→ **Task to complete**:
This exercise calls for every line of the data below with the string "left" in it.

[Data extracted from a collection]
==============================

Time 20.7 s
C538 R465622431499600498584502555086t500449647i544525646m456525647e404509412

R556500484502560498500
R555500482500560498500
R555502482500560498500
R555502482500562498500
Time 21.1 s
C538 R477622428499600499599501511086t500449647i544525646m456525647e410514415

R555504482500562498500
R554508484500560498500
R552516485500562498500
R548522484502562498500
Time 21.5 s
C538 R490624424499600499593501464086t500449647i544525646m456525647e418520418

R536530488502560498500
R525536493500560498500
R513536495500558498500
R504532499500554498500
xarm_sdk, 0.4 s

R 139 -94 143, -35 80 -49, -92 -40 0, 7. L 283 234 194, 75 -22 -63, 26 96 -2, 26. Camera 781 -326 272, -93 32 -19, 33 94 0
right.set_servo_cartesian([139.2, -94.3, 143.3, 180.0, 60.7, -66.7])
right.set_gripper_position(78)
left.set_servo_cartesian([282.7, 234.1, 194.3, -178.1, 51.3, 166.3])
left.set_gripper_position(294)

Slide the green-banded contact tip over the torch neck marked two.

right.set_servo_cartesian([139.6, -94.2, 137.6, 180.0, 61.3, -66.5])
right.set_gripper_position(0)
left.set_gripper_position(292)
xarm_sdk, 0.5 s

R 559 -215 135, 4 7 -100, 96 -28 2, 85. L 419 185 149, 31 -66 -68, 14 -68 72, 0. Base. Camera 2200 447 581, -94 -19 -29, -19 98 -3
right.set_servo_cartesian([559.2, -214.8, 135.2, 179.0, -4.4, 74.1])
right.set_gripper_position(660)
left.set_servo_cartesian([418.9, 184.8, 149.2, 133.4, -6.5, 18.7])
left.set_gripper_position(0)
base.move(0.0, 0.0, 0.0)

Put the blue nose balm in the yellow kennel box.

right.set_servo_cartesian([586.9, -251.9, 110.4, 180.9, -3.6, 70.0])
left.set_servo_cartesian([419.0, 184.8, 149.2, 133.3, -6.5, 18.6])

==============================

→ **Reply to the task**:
left.set_servo_cartesian([282.7, 234.1, 194.3, -178.1, 51.3, 166.3])
left.set_gripper_position(294)
left.set_gripper_position(292)
left.set_servo_cartesian([418.9, 184.8, 149.2, 133.4, -6.5, 18.7])
left.set_gripper_position(0)
left.set_servo_cartesian([419.0, 184.8, 149.2, 133.3, -6.5, 18.6])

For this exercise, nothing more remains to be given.